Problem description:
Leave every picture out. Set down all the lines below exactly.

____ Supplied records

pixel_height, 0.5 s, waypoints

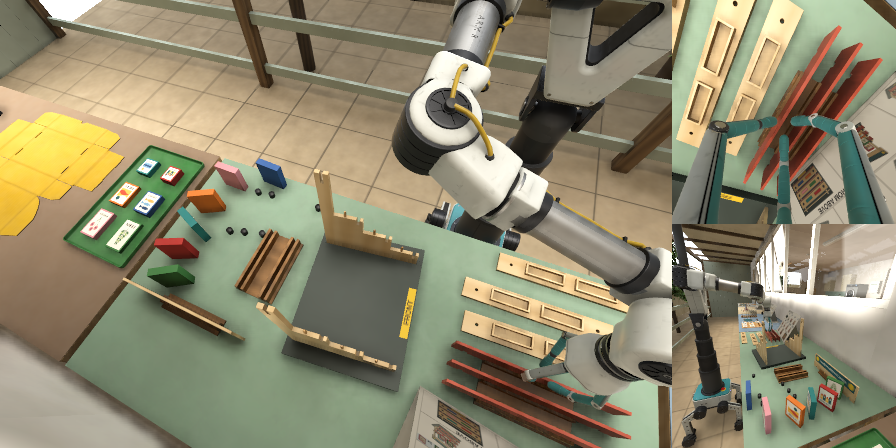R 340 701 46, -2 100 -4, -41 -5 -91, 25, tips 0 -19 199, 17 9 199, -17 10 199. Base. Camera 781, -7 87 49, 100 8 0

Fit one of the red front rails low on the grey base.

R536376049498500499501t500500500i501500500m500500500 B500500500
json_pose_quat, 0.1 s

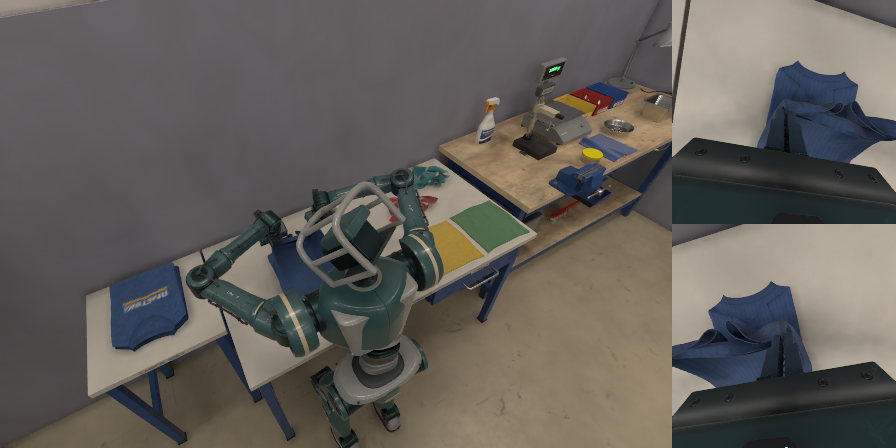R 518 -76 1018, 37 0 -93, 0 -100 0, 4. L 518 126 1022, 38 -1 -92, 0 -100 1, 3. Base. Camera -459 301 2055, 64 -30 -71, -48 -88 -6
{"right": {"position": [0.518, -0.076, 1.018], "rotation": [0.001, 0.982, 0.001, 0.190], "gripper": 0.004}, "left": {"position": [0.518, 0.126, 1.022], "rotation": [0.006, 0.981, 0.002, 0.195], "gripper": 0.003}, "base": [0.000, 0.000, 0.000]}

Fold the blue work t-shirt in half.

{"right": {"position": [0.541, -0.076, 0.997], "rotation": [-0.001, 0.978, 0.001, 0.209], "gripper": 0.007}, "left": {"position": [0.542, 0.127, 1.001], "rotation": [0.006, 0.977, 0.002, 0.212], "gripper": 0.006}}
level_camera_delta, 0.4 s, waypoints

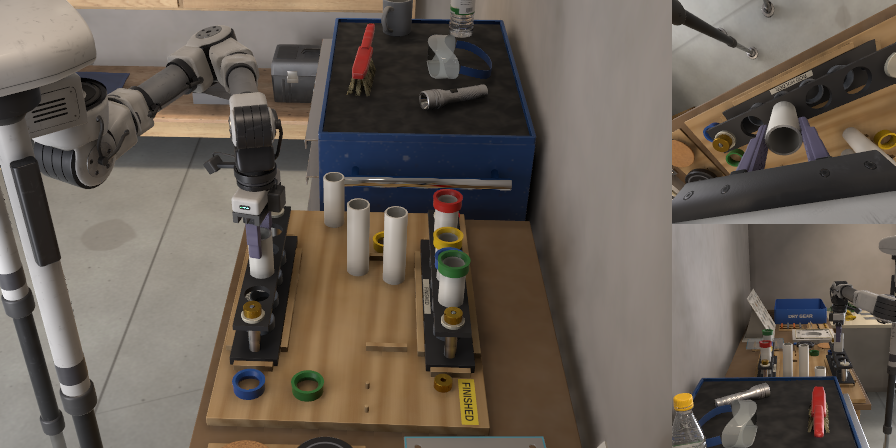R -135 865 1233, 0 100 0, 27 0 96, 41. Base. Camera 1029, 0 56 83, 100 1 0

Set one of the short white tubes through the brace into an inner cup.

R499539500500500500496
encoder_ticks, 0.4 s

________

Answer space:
pixel_height, 0.5 s, waypoints

R 340 701 46, -2 100 -4, -41 -5 -91, 25, tips 0 -19 199, 17 9 199, -17 10 199. Base. Camera 781, -7 87 49, 100 8 0

Fit one of the red front rails low on the grey base.

R536376049498500499501t500500500i501500500m500500500 B500500500
json_pose_quat, 0.1 s

R 518 -76 1018, 37 0 -93, 0 -100 0, 4. L 518 126 1022, 38 -1 -92, 0 -100 1, 3. Base. Camera -459 301 2055, 64 -30 -71, -48 -88 -6
{"right": {"position": [0.518, -0.076, 1.018], "rotation": [0.001, 0.982, 0.001, 0.190], "gripper": 0.004}, "left": {"position": [0.518, 0.126, 1.022], "rotation": [0.006, 0.981, 0.002, 0.195], "gripper": 0.003}, "base": [0.000, 0.000, 0.000]}

Fold the blue work t-shirt in half.

{"right": {"position": [0.541, -0.076, 0.997], "rotation": [-0.001, 0.978, 0.001, 0.209], "gripper": 0.007}, "left": {"position": [0.542, 0.127, 1.001], "rotation": [0.006, 0.977, 0.002, 0.212], "gripper": 0.006}}
level_camera_delta, 0.4 s, waypoints

R -135 865 1233, 0 100 0, 27 0 96, 41. Base. Camera 1029, 0 56 83, 100 1 0

Set one of the short white tubes through the brace into an inner cup.

R499539500500500500496
encoder_ticks, 0.4 s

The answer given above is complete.